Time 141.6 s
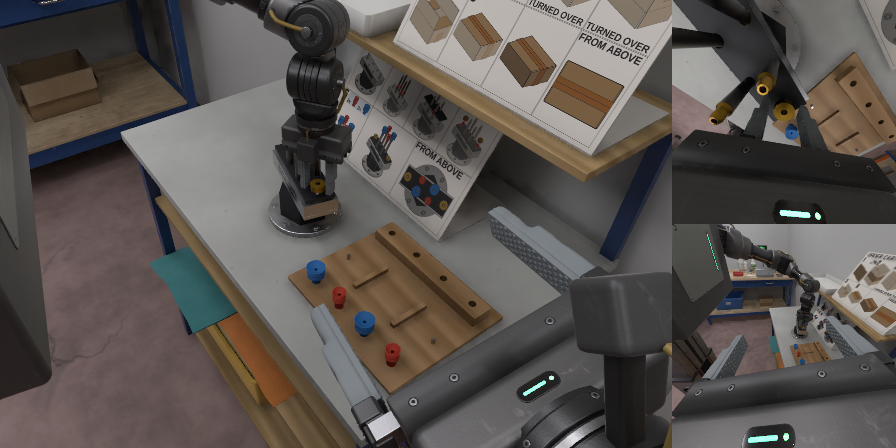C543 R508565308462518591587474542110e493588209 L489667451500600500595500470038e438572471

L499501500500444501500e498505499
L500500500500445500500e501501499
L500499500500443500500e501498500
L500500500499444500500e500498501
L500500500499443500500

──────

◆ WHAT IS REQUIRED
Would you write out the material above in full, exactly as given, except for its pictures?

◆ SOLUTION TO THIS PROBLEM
Time 141.6 s
C543 R508565308462518591587474542110e493588209 L489667451500600500595500470038e438572471

L499501500500444501500e498505499
L500500500500445500500e501501499
L500499500500443500500e501498500
L500500500499444500500e500498501
L500500500499443500500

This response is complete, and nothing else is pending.